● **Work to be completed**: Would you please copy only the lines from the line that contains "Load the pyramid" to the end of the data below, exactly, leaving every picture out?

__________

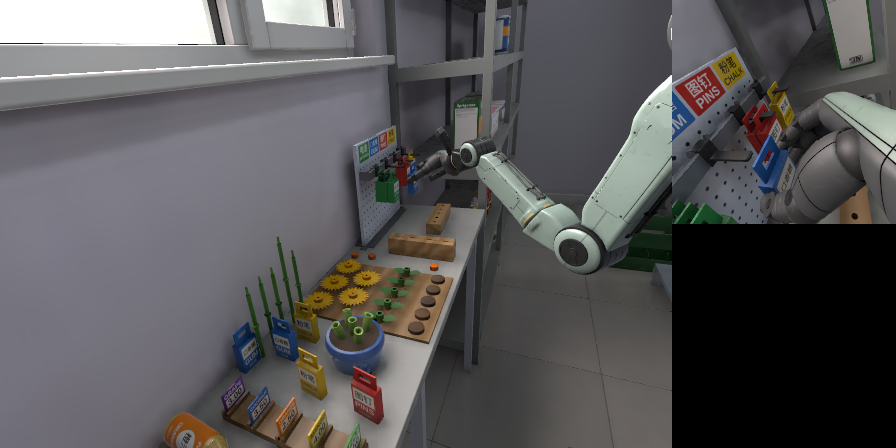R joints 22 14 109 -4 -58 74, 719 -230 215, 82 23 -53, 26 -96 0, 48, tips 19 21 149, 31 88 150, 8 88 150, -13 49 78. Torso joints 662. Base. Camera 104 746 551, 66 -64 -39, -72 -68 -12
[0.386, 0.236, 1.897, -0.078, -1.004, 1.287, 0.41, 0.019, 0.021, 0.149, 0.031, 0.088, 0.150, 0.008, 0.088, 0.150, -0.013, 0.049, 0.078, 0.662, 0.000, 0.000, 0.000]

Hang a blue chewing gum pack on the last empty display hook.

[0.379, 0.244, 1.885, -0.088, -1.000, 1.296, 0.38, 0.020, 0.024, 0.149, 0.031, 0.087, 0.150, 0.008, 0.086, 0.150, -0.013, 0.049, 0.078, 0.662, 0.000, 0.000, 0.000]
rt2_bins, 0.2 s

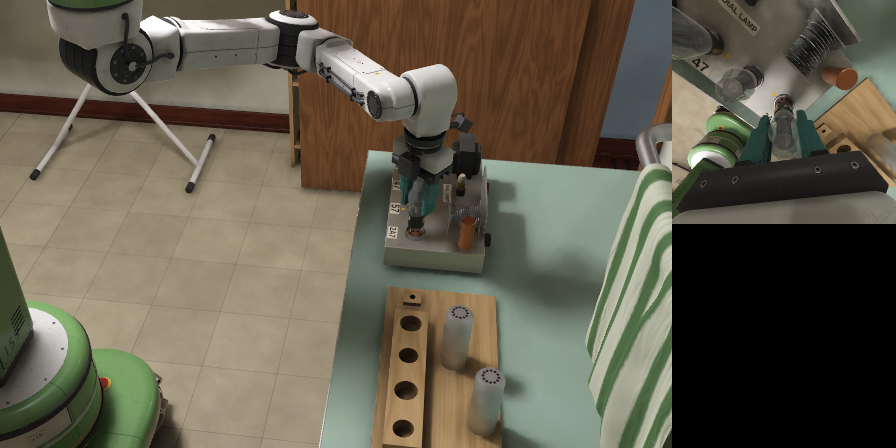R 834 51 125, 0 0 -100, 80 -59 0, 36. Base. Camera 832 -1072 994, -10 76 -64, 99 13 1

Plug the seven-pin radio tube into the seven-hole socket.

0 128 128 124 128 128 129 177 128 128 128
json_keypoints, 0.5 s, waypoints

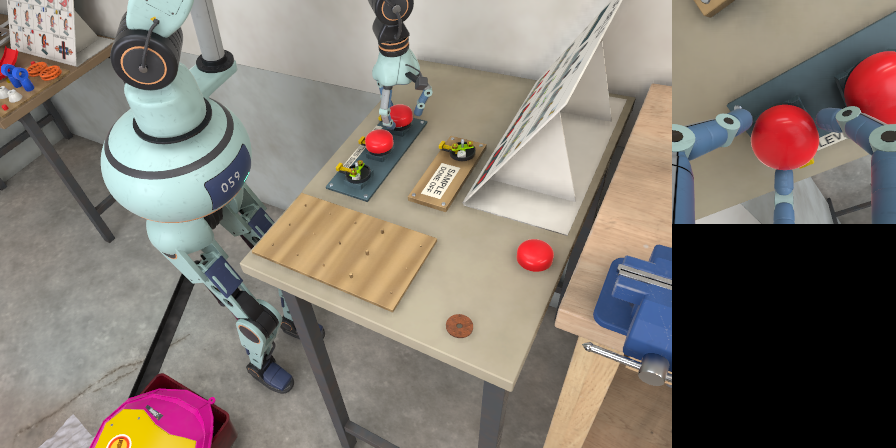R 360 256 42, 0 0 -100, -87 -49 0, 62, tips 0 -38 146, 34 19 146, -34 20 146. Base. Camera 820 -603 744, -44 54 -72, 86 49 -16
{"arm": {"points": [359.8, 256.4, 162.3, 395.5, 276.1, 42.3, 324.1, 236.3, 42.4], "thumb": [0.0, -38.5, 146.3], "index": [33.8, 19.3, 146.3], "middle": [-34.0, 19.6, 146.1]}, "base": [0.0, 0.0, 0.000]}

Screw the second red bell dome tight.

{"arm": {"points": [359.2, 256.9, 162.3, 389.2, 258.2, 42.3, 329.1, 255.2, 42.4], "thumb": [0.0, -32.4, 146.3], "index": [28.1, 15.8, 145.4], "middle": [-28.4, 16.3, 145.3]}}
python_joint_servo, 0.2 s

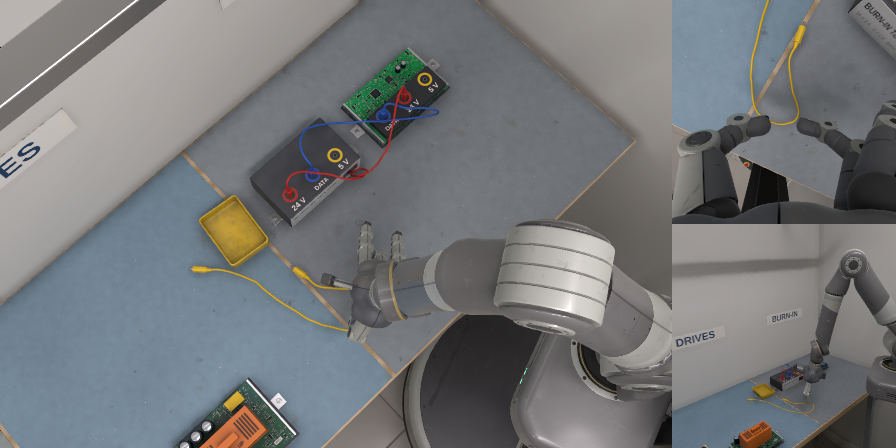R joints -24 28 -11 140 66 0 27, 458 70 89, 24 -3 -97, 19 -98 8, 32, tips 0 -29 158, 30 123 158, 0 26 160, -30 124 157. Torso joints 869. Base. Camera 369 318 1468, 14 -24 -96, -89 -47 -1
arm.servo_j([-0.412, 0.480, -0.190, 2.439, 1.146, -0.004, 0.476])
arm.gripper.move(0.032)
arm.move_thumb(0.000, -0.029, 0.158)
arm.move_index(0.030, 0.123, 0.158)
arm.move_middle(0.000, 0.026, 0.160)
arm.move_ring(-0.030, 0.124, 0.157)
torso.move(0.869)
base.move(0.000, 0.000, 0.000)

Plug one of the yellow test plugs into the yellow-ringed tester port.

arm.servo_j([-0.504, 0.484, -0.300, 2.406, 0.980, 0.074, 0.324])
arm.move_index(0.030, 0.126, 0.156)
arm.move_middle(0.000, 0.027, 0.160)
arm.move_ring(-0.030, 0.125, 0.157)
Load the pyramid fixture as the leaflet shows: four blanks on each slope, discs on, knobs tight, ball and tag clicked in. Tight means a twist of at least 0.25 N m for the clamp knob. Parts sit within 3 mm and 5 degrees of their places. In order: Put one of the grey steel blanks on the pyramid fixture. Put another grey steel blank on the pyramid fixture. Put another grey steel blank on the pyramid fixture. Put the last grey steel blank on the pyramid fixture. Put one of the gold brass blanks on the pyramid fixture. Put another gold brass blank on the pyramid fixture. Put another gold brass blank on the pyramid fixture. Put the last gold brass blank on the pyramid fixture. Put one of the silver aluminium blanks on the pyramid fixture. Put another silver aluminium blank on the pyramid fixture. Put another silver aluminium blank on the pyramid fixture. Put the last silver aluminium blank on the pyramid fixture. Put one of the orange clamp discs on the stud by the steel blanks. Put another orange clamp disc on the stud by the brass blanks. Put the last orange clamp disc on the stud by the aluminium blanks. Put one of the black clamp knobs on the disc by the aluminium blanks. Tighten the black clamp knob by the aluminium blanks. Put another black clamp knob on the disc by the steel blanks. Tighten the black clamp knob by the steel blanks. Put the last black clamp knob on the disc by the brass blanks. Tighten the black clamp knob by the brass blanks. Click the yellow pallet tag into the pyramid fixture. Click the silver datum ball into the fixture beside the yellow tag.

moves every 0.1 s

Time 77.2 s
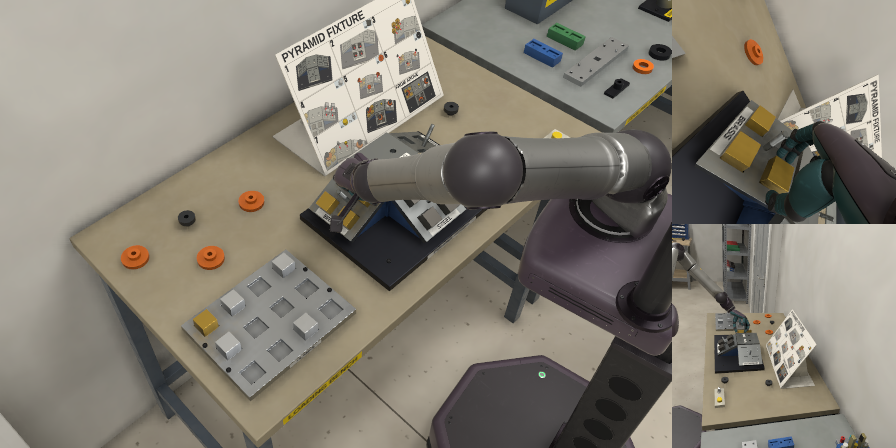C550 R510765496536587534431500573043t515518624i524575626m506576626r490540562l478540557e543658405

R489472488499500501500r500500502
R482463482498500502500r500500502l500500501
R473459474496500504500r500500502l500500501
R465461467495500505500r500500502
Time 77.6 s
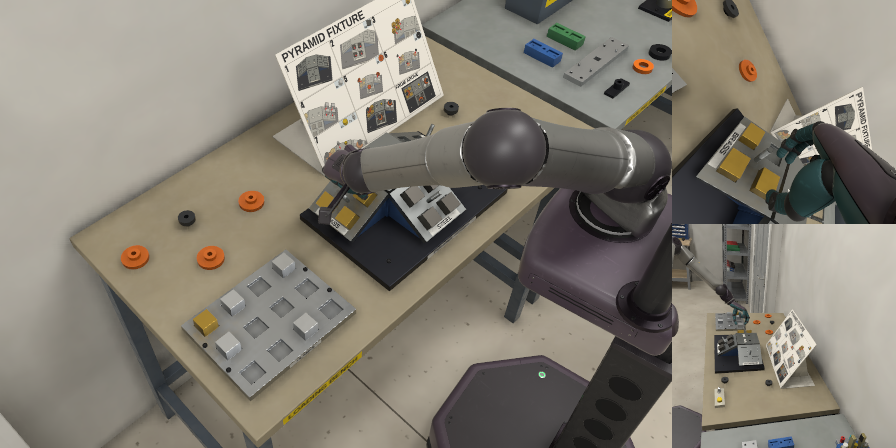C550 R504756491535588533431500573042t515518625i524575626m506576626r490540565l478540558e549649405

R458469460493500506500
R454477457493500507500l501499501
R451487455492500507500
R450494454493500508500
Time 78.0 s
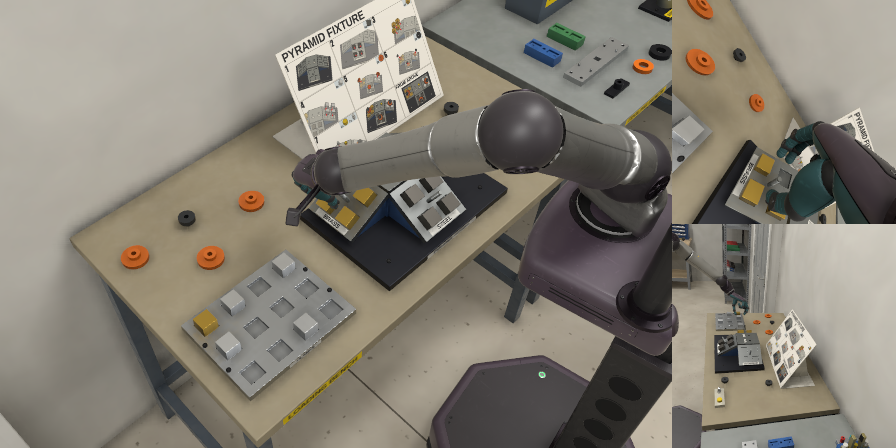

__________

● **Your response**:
Load the pyramid fixture as the leaflet shows: four blanks on each slope, discs on, knobs tight, ball and tag clicked in. Tight means a twist of at least 0.25 N m for the clamp knob. Parts sit within 3 mm and 5 degrees of their places. In order: Put one of the grey steel blanks on the pyramid fixture. Put another grey steel blank on the pyramid fixture. Put another grey steel blank on the pyramid fixture. Put the last grey steel blank on the pyramid fixture. Put one of the gold brass blanks on the pyramid fixture. Put another gold brass blank on the pyramid fixture. Put another gold brass blank on the pyramid fixture. Put the last gold brass blank on the pyramid fixture. Put one of the silver aluminium blanks on the pyramid fixture. Put another silver aluminium blank on the pyramid fixture. Put another silver aluminium blank on the pyramid fixture. Put the last silver aluminium blank on the pyramid fixture. Put one of the orange clamp discs on the stud by the steel blanks. Put another orange clamp disc on the stud by the brass blanks. Put the last orange clamp disc on the stud by the aluminium blanks. Put one of the black clamp knobs on the disc by the aluminium blanks. Tighten the black clamp knob by the aluminium blanks. Put another black clamp knob on the disc by the steel blanks. Tighten the black clamp knob by the steel blanks. Put the last black clamp knob on the disc by the brass blanks. Tighten the black clamp knob by the brass blanks. Click the yellow pallet tag into the pyramid fixture. Click the silver datum ball into the fixture beside the yellow tag.

moves every 0.1 s

Time 77.2 s
C550 R510765496536587534431500573043t515518624i524575626m506576626r490540562l478540557e543658405

R489472488499500501500r500500502
R482463482498500502500r500500502l500500501
R473459474496500504500r500500502l500500501
R465461467495500505500r500500502
Time 77.6 s
C550 R504756491535588533431500573042t515518625i524575626m506576626r490540565l478540558e549649405

R458469460493500506500
R454477457493500507500l501499501
R451487455492500507500
R450494454493500508500
Time 78.0 s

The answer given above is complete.